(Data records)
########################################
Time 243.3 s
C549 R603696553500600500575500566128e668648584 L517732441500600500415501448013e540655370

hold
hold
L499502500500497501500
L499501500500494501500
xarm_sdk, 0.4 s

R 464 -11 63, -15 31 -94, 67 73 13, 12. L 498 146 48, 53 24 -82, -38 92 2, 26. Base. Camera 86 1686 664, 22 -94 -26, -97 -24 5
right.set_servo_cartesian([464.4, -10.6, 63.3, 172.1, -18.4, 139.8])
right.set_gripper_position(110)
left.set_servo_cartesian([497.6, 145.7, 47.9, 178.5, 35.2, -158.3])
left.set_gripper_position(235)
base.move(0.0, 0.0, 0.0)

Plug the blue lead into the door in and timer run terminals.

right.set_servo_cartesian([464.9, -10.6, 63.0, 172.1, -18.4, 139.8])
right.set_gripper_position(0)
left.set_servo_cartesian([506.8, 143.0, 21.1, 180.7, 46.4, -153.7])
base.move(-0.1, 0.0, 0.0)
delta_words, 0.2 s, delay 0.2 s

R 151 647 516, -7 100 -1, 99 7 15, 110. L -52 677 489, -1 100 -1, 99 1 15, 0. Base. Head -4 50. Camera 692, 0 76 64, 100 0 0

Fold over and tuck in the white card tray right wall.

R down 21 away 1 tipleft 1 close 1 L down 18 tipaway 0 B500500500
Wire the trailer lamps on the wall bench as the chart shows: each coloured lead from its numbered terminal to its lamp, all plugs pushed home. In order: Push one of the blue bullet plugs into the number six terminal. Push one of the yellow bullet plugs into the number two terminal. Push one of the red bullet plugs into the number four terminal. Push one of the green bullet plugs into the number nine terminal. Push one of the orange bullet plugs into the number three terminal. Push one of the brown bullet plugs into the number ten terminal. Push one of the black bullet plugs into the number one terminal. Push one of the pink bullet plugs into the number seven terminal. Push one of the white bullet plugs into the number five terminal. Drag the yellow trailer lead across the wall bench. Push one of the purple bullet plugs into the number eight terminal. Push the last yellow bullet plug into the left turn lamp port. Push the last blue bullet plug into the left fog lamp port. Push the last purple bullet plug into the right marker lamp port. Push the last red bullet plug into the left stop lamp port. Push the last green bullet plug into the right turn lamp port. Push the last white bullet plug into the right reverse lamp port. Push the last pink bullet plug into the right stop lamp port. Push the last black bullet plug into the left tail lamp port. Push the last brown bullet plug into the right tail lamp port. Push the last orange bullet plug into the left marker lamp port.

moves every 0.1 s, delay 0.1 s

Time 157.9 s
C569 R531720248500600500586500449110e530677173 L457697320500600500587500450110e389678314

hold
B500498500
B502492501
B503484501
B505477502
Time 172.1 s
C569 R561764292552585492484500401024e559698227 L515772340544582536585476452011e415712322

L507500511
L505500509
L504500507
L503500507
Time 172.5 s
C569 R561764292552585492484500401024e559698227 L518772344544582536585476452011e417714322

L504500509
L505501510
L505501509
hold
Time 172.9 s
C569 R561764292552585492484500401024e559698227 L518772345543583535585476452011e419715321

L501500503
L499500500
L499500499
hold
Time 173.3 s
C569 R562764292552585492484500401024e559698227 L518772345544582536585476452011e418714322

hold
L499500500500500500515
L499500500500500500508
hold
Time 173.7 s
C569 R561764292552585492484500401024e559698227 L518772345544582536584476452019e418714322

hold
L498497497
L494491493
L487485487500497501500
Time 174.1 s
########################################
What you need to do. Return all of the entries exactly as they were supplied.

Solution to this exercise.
Time 243.3 s
C549 R603696553500600500575500566128e668648584 L517732441500600500415501448013e540655370

hold
hold
L499502500500497501500
L499501500500494501500
xarm_sdk, 0.4 s

R 464 -11 63, -15 31 -94, 67 73 13, 12. L 498 146 48, 53 24 -82, -38 92 2, 26. Base. Camera 86 1686 664, 22 -94 -26, -97 -24 5
right.set_servo_cartesian([464.4, -10.6, 63.3, 172.1, -18.4, 139.8])
right.set_gripper_position(110)
left.set_servo_cartesian([497.6, 145.7, 47.9, 178.5, 35.2, -158.3])
left.set_gripper_position(235)
base.move(0.0, 0.0, 0.0)

Plug the blue lead into the door in and timer run terminals.

right.set_servo_cartesian([464.9, -10.6, 63.0, 172.1, -18.4, 139.8])
right.set_gripper_position(0)
left.set_servo_cartesian([506.8, 143.0, 21.1, 180.7, 46.4, -153.7])
base.move(-0.1, 0.0, 0.0)
delta_words, 0.2 s, delay 0.2 s

R 151 647 516, -7 100 -1, 99 7 15, 110. L -52 677 489, -1 100 -1, 99 1 15, 0. Base. Head -4 50. Camera 692, 0 76 64, 100 0 0

Fold over and tuck in the white card tray right wall.

R down 21 away 1 tipleft 1 close 1 L down 18 tipaway 0 B500500500
Wire the trailer lamps on the wall bench as the chart shows: each coloured lead from its numbered terminal to its lamp, all plugs pushed home. In order: Push one of the blue bullet plugs into the number six terminal. Push one of the yellow bullet plugs into the number two terminal. Push one of the red bullet plugs into the number four terminal. Push one of the green bullet plugs into the number nine terminal. Push one of the orange bullet plugs into the number three terminal. Push one of the brown bullet plugs into the number ten terminal. Push one of the black bullet plugs into the number one terminal. Push one of the pink bullet plugs into the number seven terminal. Push one of the white bullet plugs into the number five terminal. Drag the yellow trailer lead across the wall bench. Push one of the purple bullet plugs into the number eight terminal. Push the last yellow bullet plug into the left turn lamp port. Push the last blue bullet plug into the left fog lamp port. Push the last purple bullet plug into the right marker lamp port. Push the last red bullet plug into the left stop lamp port. Push the last green bullet plug into the right turn lamp port. Push the last white bullet plug into the right reverse lamp port. Push the last pink bullet plug into the right stop lamp port. Push the last black bullet plug into the left tail lamp port. Push the last brown bullet plug into the right tail lamp port. Push the last orange bullet plug into the left marker lamp port.

moves every 0.1 s, delay 0.1 s

Time 157.9 s
C569 R531720248500600500586500449110e530677173 L457697320500600500587500450110e389678314

hold
B500498500
B502492501
B503484501
B505477502
Time 172.1 s
C569 R561764292552585492484500401024e559698227 L515772340544582536585476452011e415712322

L507500511
L505500509
L504500507
L503500507
Time 172.5 s
C569 R561764292552585492484500401024e559698227 L518772344544582536585476452011e417714322

L504500509
L505501510
L505501509
hold
Time 172.9 s
C569 R561764292552585492484500401024e559698227 L518772345543583535585476452011e419715321

L501500503
L499500500
L499500499
hold
Time 173.3 s
C569 R562764292552585492484500401024e559698227 L518772345544582536585476452011e418714322

hold
L499500500500500500515
L499500500500500500508
hold
Time 173.7 s
C569 R561764292552585492484500401024e559698227 L518772345544582536584476452019e418714322

hold
L498497497
L494491493
L487485487500497501500
Time 174.1 s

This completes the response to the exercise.